Now the clerks here know how Greeks feel.

I'm writing this from the doomed store. There are five customers; can't be more than $14 worth of purchases between us. Everyone is soaking up the free Wi-Fi, which we expect as our birthright. It's like your parents going to the counter at Woolworths and demanding a radio and a typewriter.

The coffee could be brackish mud that made you feel like you swallowed a railroad spike, but hey, free Wi-Fi! So people nurse the swill for two hours — then complain when management asks them to buy another cup while they're downloading a 12GB pirated Blu-ray from some Russian server. Fine. I'll go sit in the parking lot and finish. Greedheads.

So it's not a surprise that they're closing. Between the competition and the table-campers, it's a surprise that they stayed open.

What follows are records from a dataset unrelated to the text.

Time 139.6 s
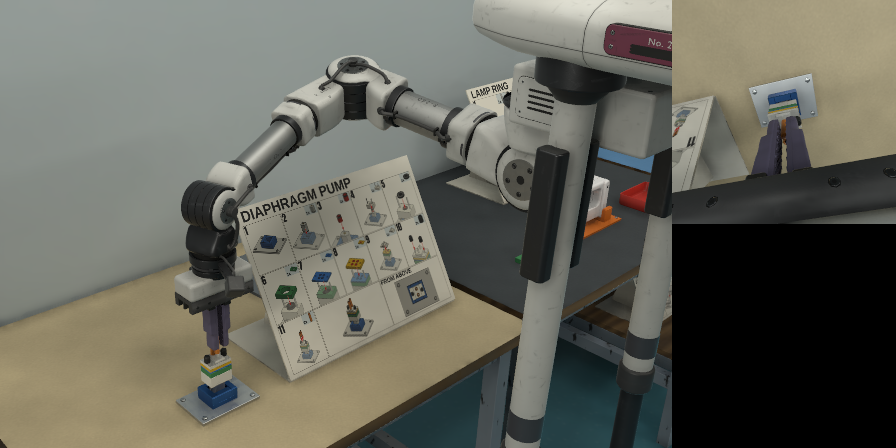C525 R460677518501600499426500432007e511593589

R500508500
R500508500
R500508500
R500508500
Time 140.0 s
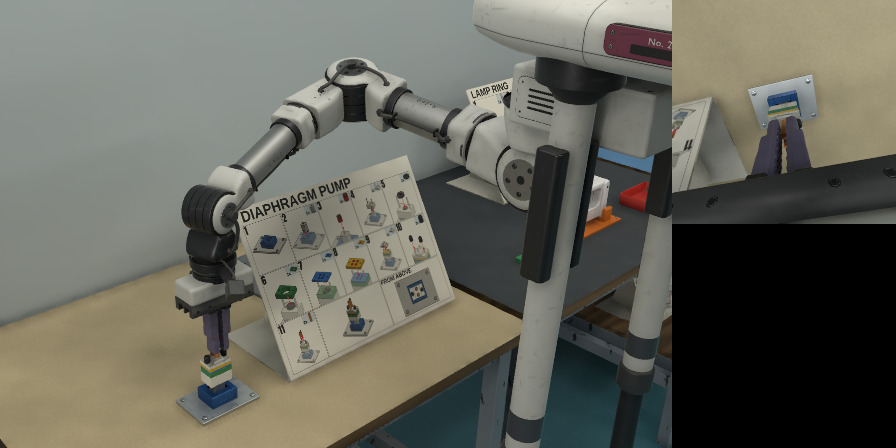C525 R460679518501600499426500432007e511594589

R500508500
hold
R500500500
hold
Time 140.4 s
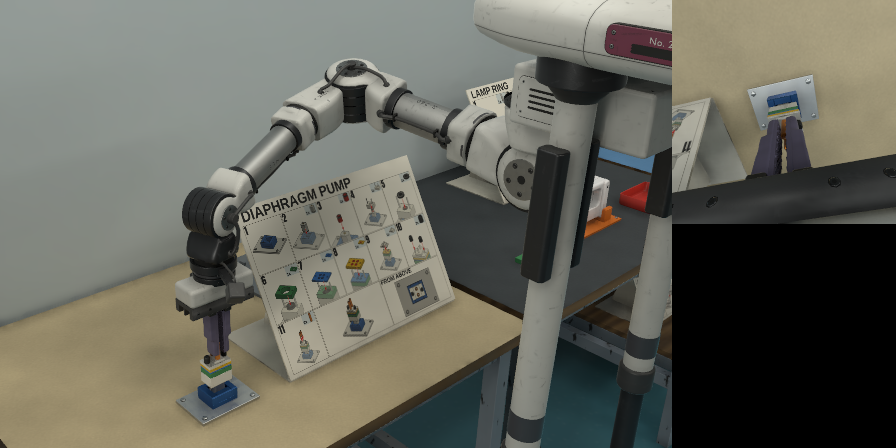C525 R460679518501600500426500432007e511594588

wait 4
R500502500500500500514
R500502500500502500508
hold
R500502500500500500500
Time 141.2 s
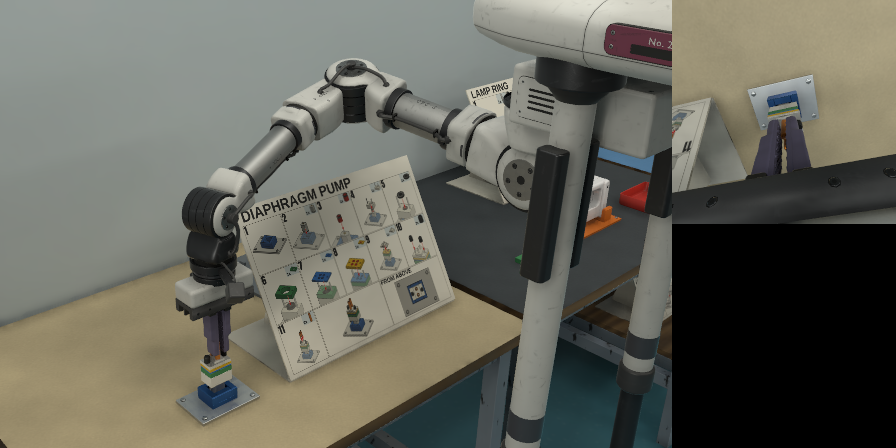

Question: How come there's money for the Vikings and maybe Mayo, but not Caribou?

Because it's a private company! you say. They have no claim on the money the state extracts from its citizenry.

Correct. But how about gambling? They want to fund the stadium now with racino — why not combine gambling and coffee into something called Cappucino, to save our shuttered shops? Print "Winner" or "Loser" at the bottom of the cup. You'd see people buying cups just to pour out the coffee and see if they'd won, which is more or less the pulltab experience.

Eventually people would just buy the cup without coffee, which would boost the profit margins.

"I'd like an empty caramel-vanilla Frappuccino cup, please, no Frappuccino."

"Whole milk or skim?"

"Skim, of course. I'm counting calories."

Probably won't happen. So here I am on the last visit, writing from a doomed cafe, watching people come in and say Oh No! about the closing, listening to the clerk accept their sympathies, ignoring the carefully selected mid-tempo inoffensive rock on the speakers, watching a little kid eyeball the sweets in the bakery counter.

I'm enjoying a neighborhood fixture for the last time, sipping one … last … cup of coffee.

Which is now as cold as a German manager's heart.